Having been first developed in 2011, MXenes have gained popularity due to the invention of various types of MXenes based on a variety of preparation techniques. Researchers throughout the world are investigating effective ways to overcome MXene’s existing synthesis limitations and developing new synthesis methods that overcome the limitations of previous methods. In the case of HF etching, high concentrations of hydrofluoric acid were required, which are dangerous to humans and the environment. Researchers have continued to strive to find a solution to this limitation and initiate alkali etching, which is environmentally friendly. In such a way, novel types of preparation methods are being developed day by day. The classification of the synthesis of MXene is illustrated in Figure 2. This section covers the most recent research on the types of MXene preparation and a summary of each technique.

Figure 2. Major synthesis process of MXene.

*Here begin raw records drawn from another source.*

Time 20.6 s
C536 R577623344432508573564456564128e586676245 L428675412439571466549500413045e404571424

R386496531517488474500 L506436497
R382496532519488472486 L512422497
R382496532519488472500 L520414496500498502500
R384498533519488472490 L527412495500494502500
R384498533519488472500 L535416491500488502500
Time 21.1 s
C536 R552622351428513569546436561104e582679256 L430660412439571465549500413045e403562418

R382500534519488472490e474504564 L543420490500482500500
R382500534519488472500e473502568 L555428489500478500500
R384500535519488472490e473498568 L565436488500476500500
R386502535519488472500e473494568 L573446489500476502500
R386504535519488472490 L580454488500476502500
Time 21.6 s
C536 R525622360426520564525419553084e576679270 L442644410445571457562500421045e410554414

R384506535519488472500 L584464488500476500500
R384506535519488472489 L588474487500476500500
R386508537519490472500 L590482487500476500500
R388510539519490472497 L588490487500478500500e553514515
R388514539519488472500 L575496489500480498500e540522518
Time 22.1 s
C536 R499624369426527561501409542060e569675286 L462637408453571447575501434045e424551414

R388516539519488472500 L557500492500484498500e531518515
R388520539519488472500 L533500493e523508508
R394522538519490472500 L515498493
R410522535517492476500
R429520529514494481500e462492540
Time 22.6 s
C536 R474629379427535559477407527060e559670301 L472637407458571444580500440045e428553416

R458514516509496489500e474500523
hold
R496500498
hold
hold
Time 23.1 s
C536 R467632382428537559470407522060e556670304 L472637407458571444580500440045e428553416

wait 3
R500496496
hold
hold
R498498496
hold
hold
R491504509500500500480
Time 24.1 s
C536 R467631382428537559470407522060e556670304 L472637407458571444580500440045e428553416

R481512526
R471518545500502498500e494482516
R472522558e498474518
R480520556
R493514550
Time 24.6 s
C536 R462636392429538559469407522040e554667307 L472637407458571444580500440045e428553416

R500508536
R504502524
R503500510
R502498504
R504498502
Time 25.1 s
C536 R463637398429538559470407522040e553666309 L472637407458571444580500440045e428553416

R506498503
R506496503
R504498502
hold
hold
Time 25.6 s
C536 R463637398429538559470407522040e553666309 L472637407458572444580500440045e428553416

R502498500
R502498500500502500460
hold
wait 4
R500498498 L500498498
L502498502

CVD is a method that uses high temperatures and chemicals (Cu, Mo, CH4) in a controlled environment to create MXene, while PLD is used to create a Mo2C layer in Figure 4(a). CVD has higher crystallinity and conductivity, but PLD produces MXene crystals at low temperatures. The synthesis is advancing day by day.

Fig4

5.Conclusions and future outlook

The 2D material MXene has become the most potential for solar cell, plasmonic, and other optoelectronic device materials due to its extraordinary properties. MXene has achieved popularity for different types of MXene based on diverse production processes and a wide range of applications. This study highlights the progress of this substance and its use in the field of optoelectronics. Researchers were able to identify the limitations of MXene and discuss how to overcome them so that they can benefit from it. In addition, the mentioned future research direction including the scope of band gaps and quantum dots for MXene-based modern optoelectronics and digital device production will open a new window for industrialists and scientists. Moreover, limitations have been identified in the work on MXene-based synthesis techniques to meet the global market demand. At present, the global market for MXene is estimated to be worth $26.4 million and is forecast to reach $121.5 million by 2027. MXene, therefore, is in dire need for improvement and must be made commercially feasible for modern optoelectronic devices by overcoming its limitations and enabling it to overcome its limitations. Considering the current and future applications of MXene, as well as addressing existing research challenges and getting a future direction with a solution, this article can be utilized as a credible source and state-of-the-art for researchers.